Quick Answer: Yes, Your Credit Score Affects Your Insurance Rate — Often Significantly

In most U.S. states, insurance companies use a credit-based insurance score to help set your auto and home insurance premiums. Drivers with poor credit can pay up to 76% more for car insurance than drivers with excellent credit, according to 2026 data from NerdWallet. The good news: improving your credit score can meaningfully lower your rates over time — and shopping around with multiple carriers can save you money right now, regardless of your credit.

Key Takeaways

  • Most insurers use credit scores to set auto and home insurance premiums in states where it’s allowed.
  • Poor credit can cost you up to 76% more on car insurance compared to drivers with excellent credit.
  • A credit-based insurance score is different from your regular credit score — but both are influenced by the same factors.
  • California, Hawaii, Massachusetts, and Michigan prohibit insurers from using credit scores to set auto insurance rates.
  • Improving your credit — even modestly — can reduce your insurance premium at your next renewal.
  • Shopping around matters: different carriers weigh credit differently, so comparing quotes is essential.

What This Guide Covers

  • What is a credit-based insurance score?
  • How much does credit affect your insurance rate?
  • Which states ban the use of credit scores for insurance?
  • What factors make up your insurance credit score?
  • How to improve your credit score and lower your premium
  • How to get the best rate regardless of your credit
  • Frequently asked questions
  • Methodology

What Is a Credit-Based Insurance Score?

A credit-based insurance score is a number calculated by insurance companies — or third-party data providers like LexisNexis or Equifax — using information from your credit report. It is specifically designed to predict the likelihood that you will file an insurance claim, not your ability to repay a debt.

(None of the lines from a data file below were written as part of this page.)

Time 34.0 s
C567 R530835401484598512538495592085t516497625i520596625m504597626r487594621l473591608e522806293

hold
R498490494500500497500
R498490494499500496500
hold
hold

This is an important distinction. Your credit-based insurance score and your regular FICO credit score are related but not identical. They draw from the same underlying credit report data, but the weighting and calculation differ because they are predicting different things.

Insurance companies argue that statistical research consistently shows a correlation between credit history and claim frequency — meaning people with lower credit scores tend to file more claims, on average. Consumer advocates have challenged this view, arguing the practice disproportionately affects lower-income and minority communities.

Regardless of the debate, credit-based insurance scoring is currently legal and widely used in most U.S. states — which makes understanding it essential for any driver or homeowner.

How Much Does Your Credit Score Affect Your Insurance Rate?

The impact is significant. Here is a breakdown of average annual auto insurance premiums by credit tier, based on 2026 rate data:

Credit Tier Average Annual Premium vs. Excellent Credit
Excellent (750+) ~$1,470/year Baseline
Good (670–749) ~$1,740/year +18%
Fair (580–669) ~$2,150/year +46%
Poor (below 580) ~$2,590/year +76%

Averages based on national rate data. Actual premiums vary by state, carrier, driving history, and coverage level.

The difference between excellent and poor credit can amount to more than $1,100 per year on auto insurance alone — money that could be saved simply by understanding and improving your credit profile over time.

What About Home Insurance?

Credit also affects home insurance rates in most states. Homeowners with poor credit can pay up to 90% more for home insurance than those with excellent credit, according to some carrier analyses. The impact varies more widely by carrier for home insurance than for auto.

Which States Ban Credit Scores for Insurance Pricing?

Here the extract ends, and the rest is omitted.